Inflation Data Supports Optimism as Consumers Adapt
The latest inflation data released Friday (Feb 13) point to a continued easing of price pressures, particularly in categories that define household necessity rather than discretionary spending, offering consumers incremental but tangible relief.
The Consumer Price Index (CPI) rose 2.4% year over year in January, with a monthly increase of 0.2% on a seasonally adjusted basis.
Excluding food, shelter and energy, prices increased 2.1% over the year. These figures reinforce a pattern that has gradually emerged over recent months: inflation remains present, yet its pace is increasingly restrained.
Essential Costs Show Signs of Stabilization
Prior PYMNTS Intelligence analysis had consistently underscored the disproportionate burden of essential expenses. Earlier research revealed that core categories such as housing, food and bills consumed the majority of income for large segments of households. As PYMNTS CEO Karen Webster observed in earlier reporting, consumers earning less than $50,000 annually were allocating significant slices of their paychecks just paying for food (25%), housing (37%) and monthly bills (13%). That framework captured the structural challenge consumers faced when inflation was accelerating most sharply in non-optional categories.
Against that backdrop, January’s CPI report suggests emerging stabilization in several critical areas. Energy prices declined 1.5% during the month and edged down 0.3% over the past year. While energy costs have historically been volatile, sustained moderation can have an outsized effect on household budgets given the role of transportation and utilities in essential spending.
Food prices, another cornerstone of household economics, showed comparatively modest movement. Food and beverages rose 0.2% in January and 2.8% year over year. Food at home increased 2.1% annually. Within grocery categories, fruits and vegetables rose 0.1% during the month, while egg prices declined 7%. These figures signal a degree of normalization after several years of pronounced food price volatility.
Shelter costs — long the dominant driver of inflation persistence — remain elevated but display slower monthly growth.
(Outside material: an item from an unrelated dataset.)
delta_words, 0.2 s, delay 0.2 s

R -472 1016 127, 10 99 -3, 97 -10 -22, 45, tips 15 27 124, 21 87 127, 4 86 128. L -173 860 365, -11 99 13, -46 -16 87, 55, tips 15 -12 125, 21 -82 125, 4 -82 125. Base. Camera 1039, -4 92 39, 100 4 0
Shelter prices rose 3% over the past year, increasing 0.2% in January. Rent of primary residence climbed 2.8% year over year, while owners’ equivalent rent increased 3.3%. Although these gains continue to exceed headline inflation, the absence of sharper acceleration suggests that housing-related pressures may be gradually easing rather than intensifying.
Inflation Remains Stubborn in Services
Inflation’s moderation is not uniform. Several service-oriented categories continue to register elevated price growth. Food away from home increased 4% over the past year, reinforcing the persistent cost pressures embedded within labor-intensive sectors. Medical care services rose 3.9% year over year, highlighting continued upward pressure in healthcare expenditures. Utility-piped gas prices also rose 3.7% in January.
These pockets of persistence underscore an important nuance in the inflation narrative. Goods-related inflation has shown clearer deceleration, while services inflation — often more closely tied to wages and structural cost dynamics — continues to exert pressure.
Consumers Deploy Financial Levers
In parallel with moderating inflation, PYMNTS Intelligence data suggest consumers are increasingly relying on flexible payment mechanisms to manage household cash flow. The Pay Later Ecosystem Report indicates that installment plans and buy now, pay later (BNPL) products are becoming embedded within everyday financial management rather than confined to episodic purchases.
The data show that 31% of consumers made purchases using credit card installment plans in the preceding three months, while 14% used BNPL. Among millennials and bridge millennials, adoption rates were notably higher, with 42% of bridge millennials utilizing installment structures.
Crucially, the research challenges simplified interpretations of pay-later usage. As the report notes, “the choice to pay interest isn’t necessarily a sign of financial stress.” Instead, installment mechanisms increasingly function as budgeting tools, enabling consumers to smooth expenses, align payments with income cycles and preserve liquidity.
A Measured but Constructive Outlook
Taken together, January’s inflation data and consumer finance trends suggest an environment defined less by acute disruption and more by gradual recalibration. Inflation has not disappeared, particularly within shelter and services. Yet the broader trajectory reflects moderation across essential categories that most directly shape household economics.
Consumers, for their part, continue to adapt. Through spending prioritization, credit utilization and installment structures, households are actively reorganizing financial behavior to accommodate a still-elevated price environment. Inflation dynamics are easing, but demand for flexibility, predictability and payment control remains firmly embedded within consumer expectations, and their daily practices.